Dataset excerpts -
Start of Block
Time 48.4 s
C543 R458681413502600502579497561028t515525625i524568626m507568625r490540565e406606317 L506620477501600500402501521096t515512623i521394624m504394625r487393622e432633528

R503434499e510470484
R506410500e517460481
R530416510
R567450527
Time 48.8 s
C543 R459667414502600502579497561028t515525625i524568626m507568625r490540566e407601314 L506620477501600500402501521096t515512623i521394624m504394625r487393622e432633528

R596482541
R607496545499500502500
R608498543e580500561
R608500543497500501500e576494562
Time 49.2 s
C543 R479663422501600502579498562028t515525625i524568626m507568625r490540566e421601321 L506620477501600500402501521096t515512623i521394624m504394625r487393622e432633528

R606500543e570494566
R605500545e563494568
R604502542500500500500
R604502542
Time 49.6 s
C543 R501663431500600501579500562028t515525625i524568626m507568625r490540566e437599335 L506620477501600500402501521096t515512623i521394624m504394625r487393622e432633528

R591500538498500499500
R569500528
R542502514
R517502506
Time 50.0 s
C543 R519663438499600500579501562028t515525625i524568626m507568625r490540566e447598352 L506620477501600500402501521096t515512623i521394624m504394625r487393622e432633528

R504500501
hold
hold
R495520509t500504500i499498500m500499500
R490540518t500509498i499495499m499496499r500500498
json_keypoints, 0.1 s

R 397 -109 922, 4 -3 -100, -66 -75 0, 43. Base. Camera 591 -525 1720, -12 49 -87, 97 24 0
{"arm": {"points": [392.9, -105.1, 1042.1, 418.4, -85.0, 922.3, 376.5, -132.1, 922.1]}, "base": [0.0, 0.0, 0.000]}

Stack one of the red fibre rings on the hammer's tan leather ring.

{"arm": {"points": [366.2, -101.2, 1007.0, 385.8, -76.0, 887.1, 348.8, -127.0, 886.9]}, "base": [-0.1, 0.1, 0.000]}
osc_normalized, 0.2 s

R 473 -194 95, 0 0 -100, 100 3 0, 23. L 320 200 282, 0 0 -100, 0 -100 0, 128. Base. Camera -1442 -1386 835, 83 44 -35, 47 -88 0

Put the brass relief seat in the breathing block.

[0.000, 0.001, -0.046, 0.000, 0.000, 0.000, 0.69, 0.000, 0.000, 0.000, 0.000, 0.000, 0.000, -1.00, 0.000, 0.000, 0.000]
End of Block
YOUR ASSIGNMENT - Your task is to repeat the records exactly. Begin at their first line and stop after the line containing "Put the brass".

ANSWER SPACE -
Time 48.4 s
C543 R458681413502600502579497561028t515525625i524568626m507568625r490540565e406606317 L506620477501600500402501521096t515512623i521394624m504394625r487393622e432633528

R503434499e510470484
R506410500e517460481
R530416510
R567450527
Time 48.8 s
C543 R459667414502600502579497561028t515525625i524568626m507568625r490540566e407601314 L506620477501600500402501521096t515512623i521394624m504394625r487393622e432633528

R596482541
R607496545499500502500
R608498543e580500561
R608500543497500501500e576494562
Time 49.2 s
C543 R479663422501600502579498562028t515525625i524568626m507568625r490540566e421601321 L506620477501600500402501521096t515512623i521394624m504394625r487393622e432633528

R606500543e570494566
R605500545e563494568
R604502542500500500500
R604502542
Time 49.6 s
C543 R501663431500600501579500562028t515525625i524568626m507568625r490540566e437599335 L506620477501600500402501521096t515512623i521394624m504394625r487393622e432633528

R591500538498500499500
R569500528
R542502514
R517502506
Time 50.0 s
C543 R519663438499600500579501562028t515525625i524568626m507568625r490540566e447598352 L506620477501600500402501521096t515512623i521394624m504394625r487393622e432633528

R504500501
hold
hold
R495520509t500504500i499498500m500499500
R490540518t500509498i499495499m499496499r500500498
json_keypoints, 0.1 s

R 397 -109 922, 4 -3 -100, -66 -75 0, 43. Base. Camera 591 -525 1720, -12 49 -87, 97 24 0
{"arm": {"points": [392.9, -105.1, 1042.1, 418.4, -85.0, 922.3, 376.5, -132.1, 922.1]}, "base": [0.0, 0.0, 0.000]}

Stack one of the red fibre rings on the hammer's tan leather ring.

{"arm": {"points": [366.2, -101.2, 1007.0, 385.8, -76.0, 887.1, 348.8, -127.0, 886.9]}, "base": [-0.1, 0.1, 0.000]}
osc_normalized, 0.2 s

R 473 -194 95, 0 0 -100, 100 3 0, 23. L 320 200 282, 0 0 -100, 0 -100 0, 128. Base. Camera -1442 -1386 835, 83 44 -35, 47 -88 0

Put the brass relief seat in the breathing block.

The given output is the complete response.